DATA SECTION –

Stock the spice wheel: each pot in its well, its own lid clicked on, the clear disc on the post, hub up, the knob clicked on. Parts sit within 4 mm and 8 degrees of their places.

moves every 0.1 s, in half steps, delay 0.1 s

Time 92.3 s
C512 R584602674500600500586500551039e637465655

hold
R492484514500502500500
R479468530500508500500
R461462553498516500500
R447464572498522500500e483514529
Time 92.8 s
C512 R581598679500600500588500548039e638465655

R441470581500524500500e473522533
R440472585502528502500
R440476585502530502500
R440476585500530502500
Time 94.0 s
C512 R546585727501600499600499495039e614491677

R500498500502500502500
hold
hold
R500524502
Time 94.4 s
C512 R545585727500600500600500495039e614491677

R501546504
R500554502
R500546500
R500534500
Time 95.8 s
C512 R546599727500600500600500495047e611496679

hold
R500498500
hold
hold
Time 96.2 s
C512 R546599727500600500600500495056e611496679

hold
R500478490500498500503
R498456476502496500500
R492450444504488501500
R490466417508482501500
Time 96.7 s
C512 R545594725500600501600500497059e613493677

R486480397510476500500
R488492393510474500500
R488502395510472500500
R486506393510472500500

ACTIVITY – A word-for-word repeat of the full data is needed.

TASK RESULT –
Stock the spice wheel: each pot in its well, its own lid clicked on, the clear disc on the post, hub up, the knob clicked on. Parts sit within 4 mm and 8 degrees of their places.

moves every 0.1 s, in half steps, delay 0.1 s

Time 92.3 s
C512 R584602674500600500586500551039e637465655

hold
R492484514500502500500
R479468530500508500500
R461462553498516500500
R447464572498522500500e483514529
Time 92.8 s
C512 R581598679500600500588500548039e638465655

R441470581500524500500e473522533
R440472585502528502500
R440476585502530502500
R440476585500530502500
Time 94.0 s
C512 R546585727501600499600499495039e614491677

R500498500502500502500
hold
hold
R500524502
Time 94.4 s
C512 R545585727500600500600500495039e614491677

R501546504
R500554502
R500546500
R500534500
Time 95.8 s
C512 R546599727500600500600500495047e611496679

hold
R500498500
hold
hold
Time 96.2 s
C512 R546599727500600500600500495056e611496679

hold
R500478490500498500503
R498456476502496500500
R492450444504488501500
R490466417508482501500
Time 96.7 s
C512 R545594725500600501600500497059e613493677

R486480397510476500500
R488492393510474500500
R488502395510472500500
R486506393510472500500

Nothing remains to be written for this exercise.